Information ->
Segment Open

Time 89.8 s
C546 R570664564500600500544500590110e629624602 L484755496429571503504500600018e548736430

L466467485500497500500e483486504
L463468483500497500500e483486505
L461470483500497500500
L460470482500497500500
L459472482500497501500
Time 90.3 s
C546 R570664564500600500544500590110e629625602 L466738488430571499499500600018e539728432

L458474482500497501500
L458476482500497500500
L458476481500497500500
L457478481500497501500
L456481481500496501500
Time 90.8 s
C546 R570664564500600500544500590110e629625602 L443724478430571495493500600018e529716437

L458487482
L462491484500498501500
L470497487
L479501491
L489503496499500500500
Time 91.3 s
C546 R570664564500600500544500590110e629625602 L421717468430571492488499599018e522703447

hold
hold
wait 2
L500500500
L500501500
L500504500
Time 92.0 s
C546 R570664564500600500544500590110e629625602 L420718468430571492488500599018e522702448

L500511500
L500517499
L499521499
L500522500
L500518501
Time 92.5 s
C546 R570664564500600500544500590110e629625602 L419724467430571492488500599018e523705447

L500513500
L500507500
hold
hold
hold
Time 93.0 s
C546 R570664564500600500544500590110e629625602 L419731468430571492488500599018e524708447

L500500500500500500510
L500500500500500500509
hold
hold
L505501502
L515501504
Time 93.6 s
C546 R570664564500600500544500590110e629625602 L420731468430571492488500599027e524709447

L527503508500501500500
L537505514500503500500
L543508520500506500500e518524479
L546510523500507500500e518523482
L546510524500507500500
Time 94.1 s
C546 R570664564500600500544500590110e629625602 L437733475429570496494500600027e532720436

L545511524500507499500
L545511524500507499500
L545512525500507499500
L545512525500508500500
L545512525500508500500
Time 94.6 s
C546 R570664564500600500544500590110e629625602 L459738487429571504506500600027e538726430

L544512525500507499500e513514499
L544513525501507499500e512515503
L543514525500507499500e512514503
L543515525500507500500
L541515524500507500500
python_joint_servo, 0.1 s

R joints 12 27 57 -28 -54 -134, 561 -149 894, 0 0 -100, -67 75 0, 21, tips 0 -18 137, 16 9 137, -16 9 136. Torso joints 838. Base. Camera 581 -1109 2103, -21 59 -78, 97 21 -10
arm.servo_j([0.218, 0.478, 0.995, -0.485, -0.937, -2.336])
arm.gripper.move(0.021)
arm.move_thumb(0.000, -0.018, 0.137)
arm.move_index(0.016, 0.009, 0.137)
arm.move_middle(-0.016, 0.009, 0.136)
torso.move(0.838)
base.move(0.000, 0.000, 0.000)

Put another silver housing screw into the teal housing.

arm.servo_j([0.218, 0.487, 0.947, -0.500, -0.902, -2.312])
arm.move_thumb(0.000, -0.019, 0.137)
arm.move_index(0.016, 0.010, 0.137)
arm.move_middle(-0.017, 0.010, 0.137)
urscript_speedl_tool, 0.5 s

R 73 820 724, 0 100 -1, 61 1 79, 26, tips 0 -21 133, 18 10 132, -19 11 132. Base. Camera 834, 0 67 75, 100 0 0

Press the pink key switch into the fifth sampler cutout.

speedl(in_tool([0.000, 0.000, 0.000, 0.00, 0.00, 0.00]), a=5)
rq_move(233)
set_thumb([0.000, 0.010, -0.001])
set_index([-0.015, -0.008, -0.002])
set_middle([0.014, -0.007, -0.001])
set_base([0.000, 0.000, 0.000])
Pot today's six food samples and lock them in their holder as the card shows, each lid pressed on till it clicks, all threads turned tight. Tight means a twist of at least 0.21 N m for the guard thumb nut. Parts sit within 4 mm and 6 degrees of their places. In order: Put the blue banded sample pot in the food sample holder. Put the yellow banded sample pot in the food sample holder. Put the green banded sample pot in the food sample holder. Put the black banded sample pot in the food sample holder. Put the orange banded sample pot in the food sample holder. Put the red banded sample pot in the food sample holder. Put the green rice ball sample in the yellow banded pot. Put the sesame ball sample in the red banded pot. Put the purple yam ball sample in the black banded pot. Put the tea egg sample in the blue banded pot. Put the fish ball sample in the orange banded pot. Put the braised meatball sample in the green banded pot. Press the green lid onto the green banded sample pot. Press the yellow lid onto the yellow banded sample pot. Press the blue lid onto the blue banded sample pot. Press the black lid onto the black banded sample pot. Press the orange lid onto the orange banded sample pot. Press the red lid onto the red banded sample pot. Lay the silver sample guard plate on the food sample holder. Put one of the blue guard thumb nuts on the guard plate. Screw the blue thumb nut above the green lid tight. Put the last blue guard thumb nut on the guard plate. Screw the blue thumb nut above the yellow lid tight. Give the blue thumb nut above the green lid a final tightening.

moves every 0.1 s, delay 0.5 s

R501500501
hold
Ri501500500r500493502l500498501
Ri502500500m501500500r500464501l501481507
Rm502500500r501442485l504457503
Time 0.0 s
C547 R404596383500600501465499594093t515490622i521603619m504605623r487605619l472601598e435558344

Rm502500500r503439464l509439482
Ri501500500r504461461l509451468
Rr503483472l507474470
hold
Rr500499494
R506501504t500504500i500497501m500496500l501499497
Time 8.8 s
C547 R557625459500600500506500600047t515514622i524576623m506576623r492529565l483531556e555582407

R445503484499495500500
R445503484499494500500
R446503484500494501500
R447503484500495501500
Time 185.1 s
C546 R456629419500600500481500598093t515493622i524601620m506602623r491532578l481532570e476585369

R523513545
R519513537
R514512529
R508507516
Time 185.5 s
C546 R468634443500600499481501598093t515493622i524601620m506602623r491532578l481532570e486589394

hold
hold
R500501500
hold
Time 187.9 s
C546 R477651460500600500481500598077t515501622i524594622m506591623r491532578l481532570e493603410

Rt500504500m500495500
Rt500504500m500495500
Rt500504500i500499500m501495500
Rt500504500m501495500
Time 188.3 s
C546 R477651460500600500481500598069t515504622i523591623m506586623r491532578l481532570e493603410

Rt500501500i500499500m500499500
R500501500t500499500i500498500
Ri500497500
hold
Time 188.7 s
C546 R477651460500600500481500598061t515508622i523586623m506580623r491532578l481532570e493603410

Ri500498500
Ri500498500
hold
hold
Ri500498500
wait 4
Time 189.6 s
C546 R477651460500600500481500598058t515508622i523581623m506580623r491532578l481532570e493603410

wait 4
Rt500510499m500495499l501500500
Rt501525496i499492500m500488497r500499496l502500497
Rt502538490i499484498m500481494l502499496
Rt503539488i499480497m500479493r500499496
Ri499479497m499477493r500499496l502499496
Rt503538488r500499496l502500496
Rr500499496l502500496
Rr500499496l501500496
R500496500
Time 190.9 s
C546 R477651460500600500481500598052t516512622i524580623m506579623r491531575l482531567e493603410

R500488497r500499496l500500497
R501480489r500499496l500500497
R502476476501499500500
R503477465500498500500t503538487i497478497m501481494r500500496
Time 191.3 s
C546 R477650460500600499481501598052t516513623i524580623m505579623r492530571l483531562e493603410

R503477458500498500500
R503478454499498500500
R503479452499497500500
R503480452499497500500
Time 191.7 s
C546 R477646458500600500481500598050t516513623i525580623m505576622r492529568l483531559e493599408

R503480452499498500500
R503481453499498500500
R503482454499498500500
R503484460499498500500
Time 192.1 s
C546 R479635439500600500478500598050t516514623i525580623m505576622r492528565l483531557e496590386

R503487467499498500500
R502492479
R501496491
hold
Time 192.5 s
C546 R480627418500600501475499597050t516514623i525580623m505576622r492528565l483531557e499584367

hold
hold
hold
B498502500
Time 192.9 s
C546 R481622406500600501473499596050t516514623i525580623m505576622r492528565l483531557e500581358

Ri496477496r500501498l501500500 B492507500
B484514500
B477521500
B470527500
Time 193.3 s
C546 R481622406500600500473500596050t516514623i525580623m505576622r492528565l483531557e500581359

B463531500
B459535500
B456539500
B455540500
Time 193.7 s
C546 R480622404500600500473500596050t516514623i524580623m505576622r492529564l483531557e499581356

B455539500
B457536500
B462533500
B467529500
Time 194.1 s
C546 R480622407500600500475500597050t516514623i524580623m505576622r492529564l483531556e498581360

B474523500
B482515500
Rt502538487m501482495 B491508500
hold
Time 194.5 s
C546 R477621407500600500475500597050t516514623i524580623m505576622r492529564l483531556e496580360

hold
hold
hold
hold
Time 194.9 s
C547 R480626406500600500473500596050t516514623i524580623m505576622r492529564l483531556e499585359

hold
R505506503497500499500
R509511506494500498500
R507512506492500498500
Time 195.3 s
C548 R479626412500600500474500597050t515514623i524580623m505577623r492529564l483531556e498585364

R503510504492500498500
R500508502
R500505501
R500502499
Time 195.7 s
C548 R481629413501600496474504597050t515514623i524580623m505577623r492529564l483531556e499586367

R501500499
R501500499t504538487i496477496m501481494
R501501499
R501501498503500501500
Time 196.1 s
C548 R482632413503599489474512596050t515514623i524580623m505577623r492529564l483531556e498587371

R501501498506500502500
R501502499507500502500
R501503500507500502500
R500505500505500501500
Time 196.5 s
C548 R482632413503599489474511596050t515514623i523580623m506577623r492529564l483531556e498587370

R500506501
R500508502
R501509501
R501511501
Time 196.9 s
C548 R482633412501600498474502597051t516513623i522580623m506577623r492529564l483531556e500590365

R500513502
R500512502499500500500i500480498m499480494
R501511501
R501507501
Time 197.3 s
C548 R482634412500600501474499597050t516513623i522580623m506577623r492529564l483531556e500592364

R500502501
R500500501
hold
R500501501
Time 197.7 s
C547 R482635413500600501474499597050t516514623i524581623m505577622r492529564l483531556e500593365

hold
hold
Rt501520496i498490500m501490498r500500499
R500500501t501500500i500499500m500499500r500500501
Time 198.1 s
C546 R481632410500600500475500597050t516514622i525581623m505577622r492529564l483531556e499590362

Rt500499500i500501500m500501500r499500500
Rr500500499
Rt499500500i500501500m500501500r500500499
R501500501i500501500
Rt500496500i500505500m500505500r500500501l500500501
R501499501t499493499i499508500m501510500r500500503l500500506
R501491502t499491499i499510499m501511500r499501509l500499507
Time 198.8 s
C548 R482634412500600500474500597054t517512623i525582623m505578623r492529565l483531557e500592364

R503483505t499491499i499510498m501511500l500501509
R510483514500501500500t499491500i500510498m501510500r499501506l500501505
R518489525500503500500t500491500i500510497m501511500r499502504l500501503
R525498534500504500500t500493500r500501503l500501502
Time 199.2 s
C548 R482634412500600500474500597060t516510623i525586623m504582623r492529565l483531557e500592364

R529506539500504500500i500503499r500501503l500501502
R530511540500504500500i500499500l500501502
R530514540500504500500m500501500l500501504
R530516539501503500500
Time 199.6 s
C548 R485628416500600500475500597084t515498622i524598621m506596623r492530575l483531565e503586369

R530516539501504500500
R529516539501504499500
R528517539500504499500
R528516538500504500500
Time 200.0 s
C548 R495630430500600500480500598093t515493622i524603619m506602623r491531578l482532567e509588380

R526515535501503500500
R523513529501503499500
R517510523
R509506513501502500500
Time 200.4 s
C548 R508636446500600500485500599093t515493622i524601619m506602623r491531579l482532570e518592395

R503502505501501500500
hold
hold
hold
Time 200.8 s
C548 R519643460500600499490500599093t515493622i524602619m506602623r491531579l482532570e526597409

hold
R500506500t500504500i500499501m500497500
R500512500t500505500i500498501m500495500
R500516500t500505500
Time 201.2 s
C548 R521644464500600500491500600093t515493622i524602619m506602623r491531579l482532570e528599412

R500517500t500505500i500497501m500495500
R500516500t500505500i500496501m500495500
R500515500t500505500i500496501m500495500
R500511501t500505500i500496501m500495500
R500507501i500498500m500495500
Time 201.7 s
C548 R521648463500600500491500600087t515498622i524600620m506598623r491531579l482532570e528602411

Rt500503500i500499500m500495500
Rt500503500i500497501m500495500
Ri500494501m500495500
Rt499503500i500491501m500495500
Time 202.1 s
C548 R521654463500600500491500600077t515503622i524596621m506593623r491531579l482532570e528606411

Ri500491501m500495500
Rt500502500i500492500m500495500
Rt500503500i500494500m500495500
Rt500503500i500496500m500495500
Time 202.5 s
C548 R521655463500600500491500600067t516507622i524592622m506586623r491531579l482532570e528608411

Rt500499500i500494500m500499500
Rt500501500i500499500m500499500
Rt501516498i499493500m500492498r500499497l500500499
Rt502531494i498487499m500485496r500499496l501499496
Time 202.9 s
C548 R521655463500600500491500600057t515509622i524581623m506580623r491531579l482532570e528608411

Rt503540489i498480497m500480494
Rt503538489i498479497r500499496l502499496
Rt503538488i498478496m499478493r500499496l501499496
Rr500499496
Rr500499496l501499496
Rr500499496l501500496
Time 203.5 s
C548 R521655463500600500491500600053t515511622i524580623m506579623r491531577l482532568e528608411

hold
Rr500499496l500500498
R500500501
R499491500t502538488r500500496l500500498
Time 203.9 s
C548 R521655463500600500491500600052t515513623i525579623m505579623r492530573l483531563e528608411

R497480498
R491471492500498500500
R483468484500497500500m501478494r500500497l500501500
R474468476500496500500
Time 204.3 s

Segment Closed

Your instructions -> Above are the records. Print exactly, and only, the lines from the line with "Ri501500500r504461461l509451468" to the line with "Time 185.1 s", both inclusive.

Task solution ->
Ri501500500r504461461l509451468
Rr503483472l507474470
hold
Rr500499494
R506501504t500504500i500497501m500496500l501499497
Time 8.8 s
C547 R557625459500600500506500600047t515514622i524576623m506576623r492529565l483531556e555582407

R445503484499495500500
R445503484499494500500
R446503484500494501500
R447503484500495501500
Time 185.1 s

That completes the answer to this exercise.